Wetcleaning Chemistry

I travel around to different drycleaning and wetcleaning plants and find that most of them are not using the best wetcleaning chemicals for obtaining optimum results. The cleaners usually say that their wetcleaning procedures are okay but in reality are not as good as they could be. If your silks, wools and rayons are not coming out as soft as in drycleaning then you are not using your wetcleaning chemicals to their full potential. Some cleaners operate their wetcleaning programs using the same formulation for cottons, silks, wools, polyesters and rayons. This does not give you the best feel possible or protection against shrinkage that you want. A cotton or linen requires a little body and feel while silks and wool require softness, sheen and luster. The point of this article is to impress upon you that the wetcleaning programs you use can work better. The most sophisticated wetcleaning equipment can be of no benefit to you if the proper chemistry is not used.



I have done extensive tests for many years on detergents that are used for wetcleaning. I have worked with most of the major chemical companies and have used their products effectively.

  1.   Cationic-chemically these detergents have a positive ionic charge that does the cleaning. These detergents have both good and bad properties. On shrinkage protection they are probably the best detergents to use. They tend to coat the fiber such as wool making the scale slippery and thus preventing the wool scale from tangling and matting. These detergents tend to stay with the fabric even after rinsing. This detergent is so good that I always have used it for wetcleaning angora sweaters rather than drycleaning. They also will add to the hand, feel and luster on silks and rayons. They are formulated either neutral or slightly acid to prevent dye bleeding. The negative side to using this detergent is that they are not powerful cleaning agents which is okay since its main use is for silks, wools and rayons. It should not be used for glued on trimmings since it tends to soften the adhesive. In pre-spotting avoid using anionic detergents such as neutral lubricant. Many detergents are anionic in nature and will break down and form rings when in contact with the cationic nature of the detergent.
  2.   Anionic-these are better cleaning agents than cationic detergents. They have a negative ionic cleaning charge and are not compatible with cationic cleaning detergents. Manufacturers have attempted to use this cleaning detergent as a universal one for cleaning all fabrics including silk, wool, rayon and cotton. They have been formulated slightly acid which stabilizes the dye on all fabrics. They incorporate softening agents which aid in its cleaning and feel for silks and wool. I have no objection to the use of this detergent but I feel that the use of cationic detergents tend to do a better job in softening wool and silk and preventing shrinkage on wool.
  3.   Nonionic- these detergents are incorporated with other detergents because they have a neutral ionic charge. They are also effective pre-spotting agents for removal of grease and oil. The purpose of nonionic detergents is to aid in grease and oil removal but is not effective for soil. It can be programmed to inject into the wetcleaning machine when needed for denims, cottons and other fabrics impregnated with oils and greases.
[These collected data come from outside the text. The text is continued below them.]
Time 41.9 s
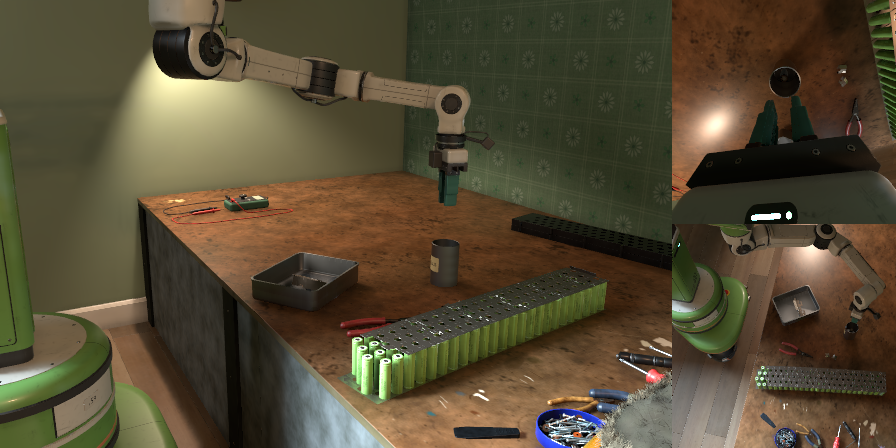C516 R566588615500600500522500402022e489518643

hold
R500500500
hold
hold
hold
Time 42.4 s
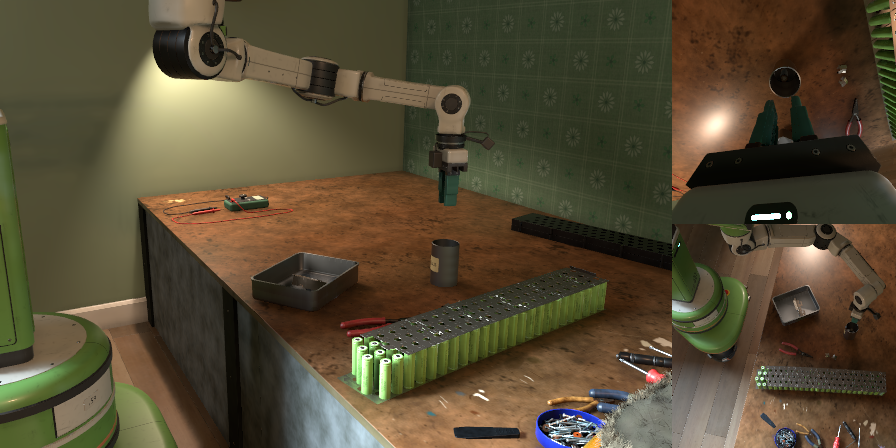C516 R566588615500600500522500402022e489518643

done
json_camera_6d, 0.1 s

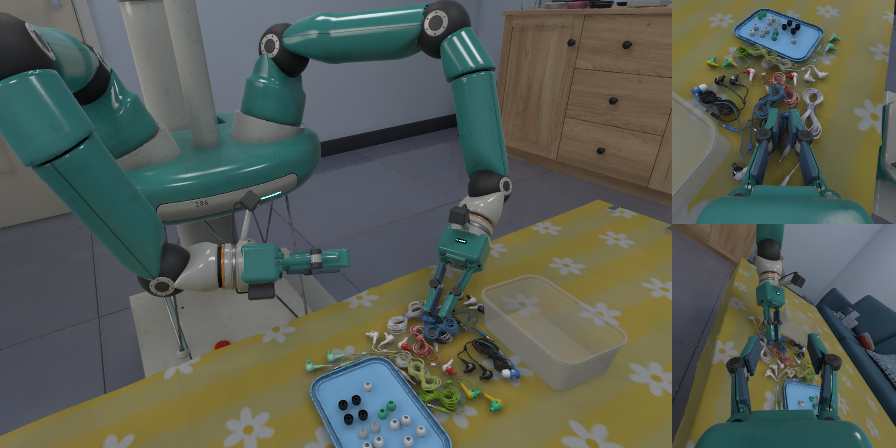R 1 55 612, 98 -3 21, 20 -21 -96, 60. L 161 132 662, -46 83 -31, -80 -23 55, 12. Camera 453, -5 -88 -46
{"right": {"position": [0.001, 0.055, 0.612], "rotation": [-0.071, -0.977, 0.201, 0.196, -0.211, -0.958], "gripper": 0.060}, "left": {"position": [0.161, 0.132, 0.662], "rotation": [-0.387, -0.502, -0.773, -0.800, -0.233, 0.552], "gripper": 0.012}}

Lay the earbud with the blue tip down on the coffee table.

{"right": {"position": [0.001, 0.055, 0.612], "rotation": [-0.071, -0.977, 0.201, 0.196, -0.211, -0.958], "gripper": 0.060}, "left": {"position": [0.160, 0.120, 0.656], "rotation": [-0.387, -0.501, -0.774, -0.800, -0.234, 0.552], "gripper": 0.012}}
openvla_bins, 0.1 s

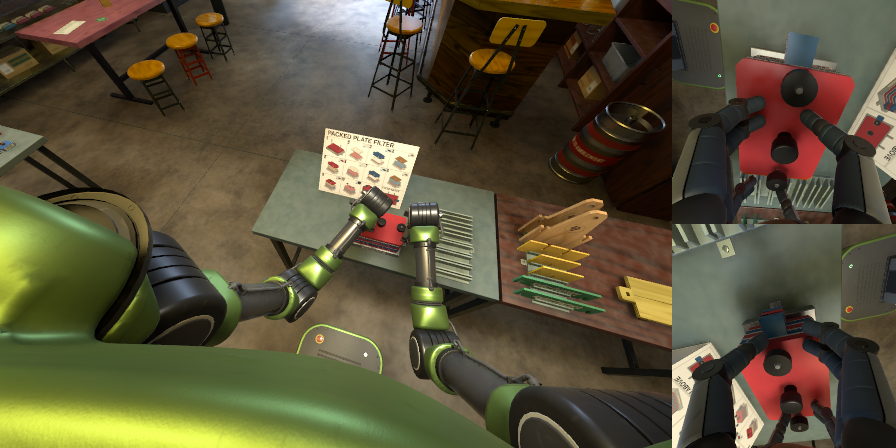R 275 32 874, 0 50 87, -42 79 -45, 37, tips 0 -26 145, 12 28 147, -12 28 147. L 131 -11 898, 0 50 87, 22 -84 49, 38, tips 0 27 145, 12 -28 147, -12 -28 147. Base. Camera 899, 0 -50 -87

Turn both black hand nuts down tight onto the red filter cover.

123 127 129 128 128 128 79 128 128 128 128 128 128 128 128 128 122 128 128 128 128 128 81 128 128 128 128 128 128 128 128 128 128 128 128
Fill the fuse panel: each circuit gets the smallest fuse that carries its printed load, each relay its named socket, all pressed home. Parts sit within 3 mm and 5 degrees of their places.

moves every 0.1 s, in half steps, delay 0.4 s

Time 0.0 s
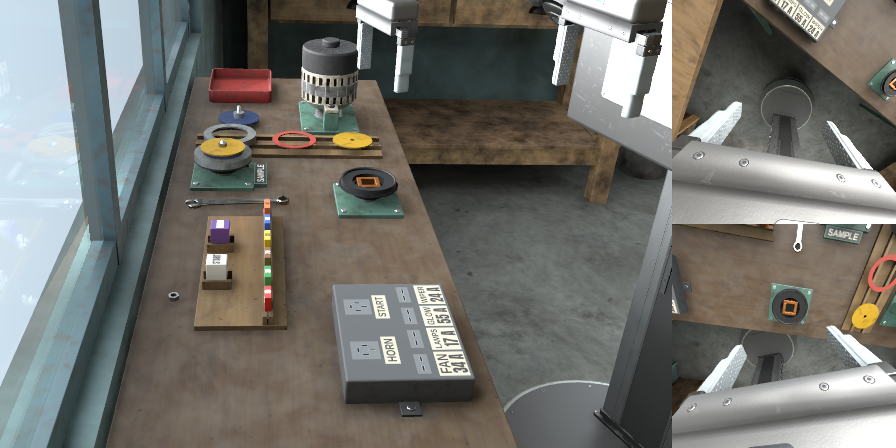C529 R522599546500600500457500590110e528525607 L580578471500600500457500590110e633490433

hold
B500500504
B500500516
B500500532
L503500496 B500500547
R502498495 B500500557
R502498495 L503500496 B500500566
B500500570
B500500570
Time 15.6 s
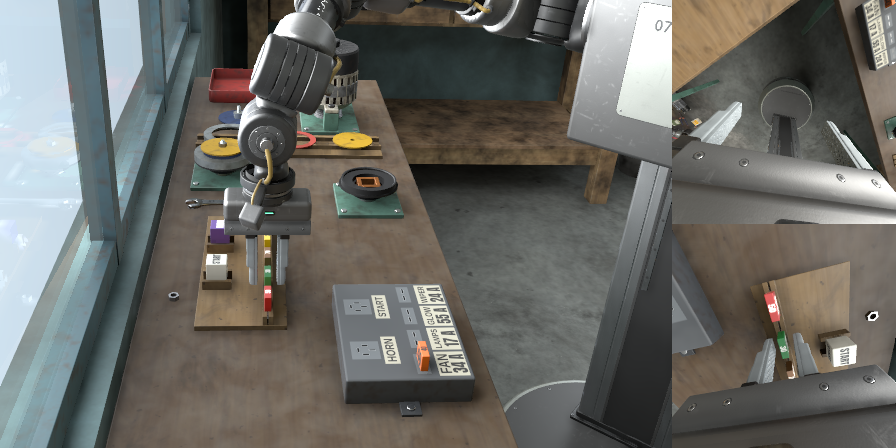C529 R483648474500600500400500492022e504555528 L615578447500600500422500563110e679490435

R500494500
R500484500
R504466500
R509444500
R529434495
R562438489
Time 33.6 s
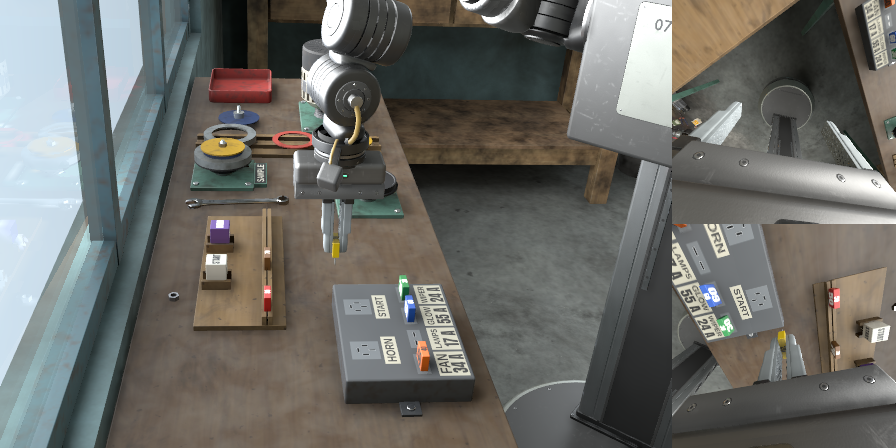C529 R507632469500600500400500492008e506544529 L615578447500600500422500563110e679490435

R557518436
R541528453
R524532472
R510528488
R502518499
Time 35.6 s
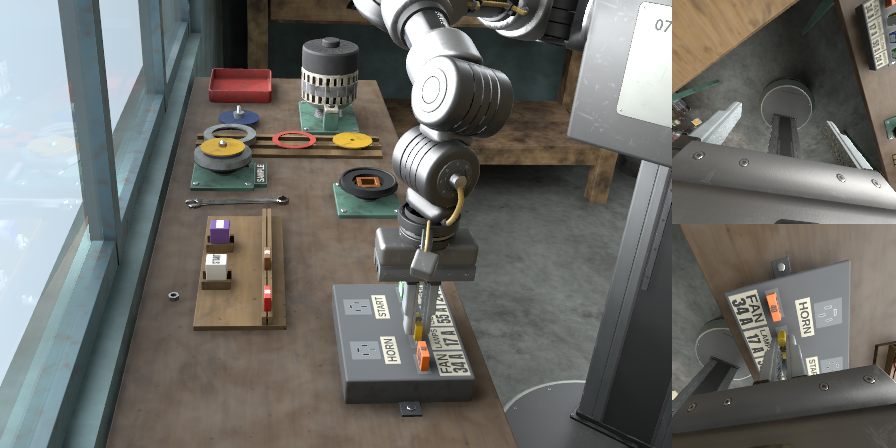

If the garments do not have oil and grease staining it does not have to be used.
  4.   Sizing agents-this is an additional product added to the wetcleaning program to give fabrics feel, body and hand. These agents are not starch which only gives stiffness. A fabric properly starched has feel and body which makes it easier to press and feels better to the customer. This additive should only be used for cottons, linens and some rayons but not for silk and wool.
  5.   Softening agents-are used to add to the softness and feel of wools, silks and some rayons. They not only enhance the feel but give the fabric more sheen and luster. When used for wools and silks the fabrics will come out as soft as if it has been drycleaned. The chemical make-up of softening agents may be cationic or nonionic in nature. If you are using anionic cleaning agents do not use cationic softening agents. If you are using nonionic softening agents it can be added to any detergent. The softening agents are usually added in the rinse cycle of the wetcleaning program.
  6.   Fabric finish-some manufacturers produce a finishing agent that gives a fabric additional luster and sheen. This too, is used in the rinse cycle.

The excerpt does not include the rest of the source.